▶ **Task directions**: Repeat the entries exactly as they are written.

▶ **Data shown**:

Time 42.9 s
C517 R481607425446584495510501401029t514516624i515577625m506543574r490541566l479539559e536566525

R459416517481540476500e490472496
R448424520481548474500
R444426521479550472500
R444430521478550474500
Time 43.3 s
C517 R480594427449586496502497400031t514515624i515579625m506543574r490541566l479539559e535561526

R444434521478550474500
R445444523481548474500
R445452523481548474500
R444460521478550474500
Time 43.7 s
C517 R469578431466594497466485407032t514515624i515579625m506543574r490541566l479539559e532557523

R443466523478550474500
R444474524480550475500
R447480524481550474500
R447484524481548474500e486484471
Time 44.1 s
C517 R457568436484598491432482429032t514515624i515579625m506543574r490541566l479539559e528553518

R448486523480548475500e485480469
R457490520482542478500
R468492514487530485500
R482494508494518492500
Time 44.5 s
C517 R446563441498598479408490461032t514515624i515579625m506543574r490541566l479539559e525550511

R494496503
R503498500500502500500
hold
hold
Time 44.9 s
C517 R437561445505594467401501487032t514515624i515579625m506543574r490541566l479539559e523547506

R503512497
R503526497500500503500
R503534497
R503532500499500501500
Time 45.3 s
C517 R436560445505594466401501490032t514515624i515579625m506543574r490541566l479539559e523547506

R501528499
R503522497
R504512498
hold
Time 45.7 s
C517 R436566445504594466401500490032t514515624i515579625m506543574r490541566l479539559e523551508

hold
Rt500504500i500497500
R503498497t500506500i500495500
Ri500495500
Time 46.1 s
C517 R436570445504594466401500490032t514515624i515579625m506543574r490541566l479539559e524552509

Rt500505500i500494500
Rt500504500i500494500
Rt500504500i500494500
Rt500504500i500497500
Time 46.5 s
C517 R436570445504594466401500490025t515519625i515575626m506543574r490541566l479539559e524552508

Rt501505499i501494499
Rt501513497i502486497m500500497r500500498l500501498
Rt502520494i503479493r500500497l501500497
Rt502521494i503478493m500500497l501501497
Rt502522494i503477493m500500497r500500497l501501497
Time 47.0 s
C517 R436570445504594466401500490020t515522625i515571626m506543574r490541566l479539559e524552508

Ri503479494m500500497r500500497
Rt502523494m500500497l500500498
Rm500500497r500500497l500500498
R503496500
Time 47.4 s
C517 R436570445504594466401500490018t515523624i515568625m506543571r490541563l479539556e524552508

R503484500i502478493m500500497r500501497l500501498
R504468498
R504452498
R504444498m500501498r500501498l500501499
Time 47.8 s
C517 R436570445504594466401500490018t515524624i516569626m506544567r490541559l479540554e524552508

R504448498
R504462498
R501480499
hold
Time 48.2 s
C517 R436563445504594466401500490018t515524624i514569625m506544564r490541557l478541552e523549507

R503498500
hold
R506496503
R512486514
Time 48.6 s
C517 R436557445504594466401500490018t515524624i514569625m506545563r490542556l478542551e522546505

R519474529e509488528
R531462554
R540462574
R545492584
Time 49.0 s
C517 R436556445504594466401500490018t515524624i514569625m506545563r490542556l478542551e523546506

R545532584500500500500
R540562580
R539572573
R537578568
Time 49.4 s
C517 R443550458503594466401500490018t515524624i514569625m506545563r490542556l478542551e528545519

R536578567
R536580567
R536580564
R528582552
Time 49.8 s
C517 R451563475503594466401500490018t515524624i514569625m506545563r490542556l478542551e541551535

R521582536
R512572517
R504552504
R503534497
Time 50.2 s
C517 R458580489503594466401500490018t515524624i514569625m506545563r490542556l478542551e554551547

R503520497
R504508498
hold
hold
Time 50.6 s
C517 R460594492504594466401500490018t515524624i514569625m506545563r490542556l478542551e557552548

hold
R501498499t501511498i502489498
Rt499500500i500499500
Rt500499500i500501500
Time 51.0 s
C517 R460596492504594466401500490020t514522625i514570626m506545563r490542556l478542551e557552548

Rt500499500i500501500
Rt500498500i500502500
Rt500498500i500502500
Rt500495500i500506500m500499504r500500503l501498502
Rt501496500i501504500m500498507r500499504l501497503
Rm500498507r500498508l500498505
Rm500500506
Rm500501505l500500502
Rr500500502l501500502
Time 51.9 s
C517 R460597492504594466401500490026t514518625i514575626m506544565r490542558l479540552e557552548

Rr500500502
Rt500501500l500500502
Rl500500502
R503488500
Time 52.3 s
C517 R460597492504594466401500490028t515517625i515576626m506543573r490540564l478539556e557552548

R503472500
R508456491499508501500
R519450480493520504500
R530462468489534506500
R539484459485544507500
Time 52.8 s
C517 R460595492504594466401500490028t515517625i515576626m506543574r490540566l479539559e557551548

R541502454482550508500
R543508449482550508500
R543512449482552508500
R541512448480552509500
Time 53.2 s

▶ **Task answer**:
Time 42.9 s
C517 R481607425446584495510501401029t514516624i515577625m506543574r490541566l479539559e536566525

R459416517481540476500e490472496
R448424520481548474500
R444426521479550472500
R444430521478550474500
Time 43.3 s
C517 R480594427449586496502497400031t514515624i515579625m506543574r490541566l479539559e535561526

R444434521478550474500
R445444523481548474500
R445452523481548474500
R444460521478550474500
Time 43.7 s
C517 R469578431466594497466485407032t514515624i515579625m506543574r490541566l479539559e532557523

R443466523478550474500
R444474524480550475500
R447480524481550474500
R447484524481548474500e486484471
Time 44.1 s
C517 R457568436484598491432482429032t514515624i515579625m506543574r490541566l479539559e528553518

R448486523480548475500e485480469
R457490520482542478500
R468492514487530485500
R482494508494518492500
Time 44.5 s
C517 R446563441498598479408490461032t514515624i515579625m506543574r490541566l479539559e525550511

R494496503
R503498500500502500500
hold
hold
Time 44.9 s
C517 R437561445505594467401501487032t514515624i515579625m506543574r490541566l479539559e523547506

R503512497
R503526497500500503500
R503534497
R503532500499500501500
Time 45.3 s
C517 R436560445505594466401501490032t514515624i515579625m506543574r490541566l479539559e523547506

R501528499
R503522497
R504512498
hold
Time 45.7 s
C517 R436566445504594466401500490032t514515624i515579625m506543574r490541566l479539559e523551508

hold
Rt500504500i500497500
R503498497t500506500i500495500
Ri500495500
Time 46.1 s
C517 R436570445504594466401500490032t514515624i515579625m506543574r490541566l479539559e524552509

Rt500505500i500494500
Rt500504500i500494500
Rt500504500i500494500
Rt500504500i500497500
Time 46.5 s
C517 R436570445504594466401500490025t515519625i515575626m506543574r490541566l479539559e524552508

Rt501505499i501494499
Rt501513497i502486497m500500497r500500498l500501498
Rt502520494i503479493r500500497l501500497
Rt502521494i503478493m500500497l501501497
Rt502522494i503477493m500500497r500500497l501501497
Time 47.0 s
C517 R436570445504594466401500490020t515522625i515571626m506543574r490541566l479539559e524552508

Ri503479494m500500497r500500497
Rt502523494m500500497l500500498
Rm500500497r500500497l500500498
R503496500
Time 47.4 s
C517 R436570445504594466401500490018t515523624i515568625m506543571r490541563l479539556e524552508

R503484500i502478493m500500497r500501497l500501498
R504468498
R504452498
R504444498m500501498r500501498l500501499
Time 47.8 s
C517 R436570445504594466401500490018t515524624i516569626m506544567r490541559l479540554e524552508

R504448498
R504462498
R501480499
hold
Time 48.2 s
C517 R436563445504594466401500490018t515524624i514569625m506544564r490541557l478541552e523549507

R503498500
hold
R506496503
R512486514
Time 48.6 s
C517 R436557445504594466401500490018t515524624i514569625m506545563r490542556l478542551e522546505

R519474529e509488528
R531462554
R540462574
R545492584
Time 49.0 s
C517 R436556445504594466401500490018t515524624i514569625m506545563r490542556l478542551e523546506

R545532584500500500500
R540562580
R539572573
R537578568
Time 49.4 s
C517 R443550458503594466401500490018t515524624i514569625m506545563r490542556l478542551e528545519

R536578567
R536580567
R536580564
R528582552
Time 49.8 s
C517 R451563475503594466401500490018t515524624i514569625m506545563r490542556l478542551e541551535

R521582536
R512572517
R504552504
R503534497
Time 50.2 s
C517 R458580489503594466401500490018t515524624i514569625m506545563r490542556l478542551e554551547

R503520497
R504508498
hold
hold
Time 50.6 s
C517 R460594492504594466401500490018t515524624i514569625m506545563r490542556l478542551e557552548

hold
R501498499t501511498i502489498
Rt499500500i500499500
Rt500499500i500501500
Time 51.0 s
C517 R460596492504594466401500490020t514522625i514570626m506545563r490542556l478542551e557552548

Rt500499500i500501500
Rt500498500i500502500
Rt500498500i500502500
Rt500495500i500506500m500499504r500500503l501498502
Rt501496500i501504500m500498507r500499504l501497503
Rm500498507r500498508l500498505
Rm500500506
Rm500501505l500500502
Rr500500502l501500502
Time 51.9 s
C517 R460597492504594466401500490026t514518625i514575626m506544565r490542558l479540552e557552548

Rr500500502
Rt500501500l500500502
Rl500500502
R503488500
Time 52.3 s
C517 R460597492504594466401500490028t515517625i515576626m506543573r490540564l478539556e557552548

R503472500
R508456491499508501500
R519450480493520504500
R530462468489534506500
R539484459485544507500
Time 52.8 s
C517 R460595492504594466401500490028t515517625i515576626m506543574r490540566l479539559e557551548

R541502454482550508500
R543508449482550508500
R543512449482552508500
R541512448480552509500
Time 53.2 s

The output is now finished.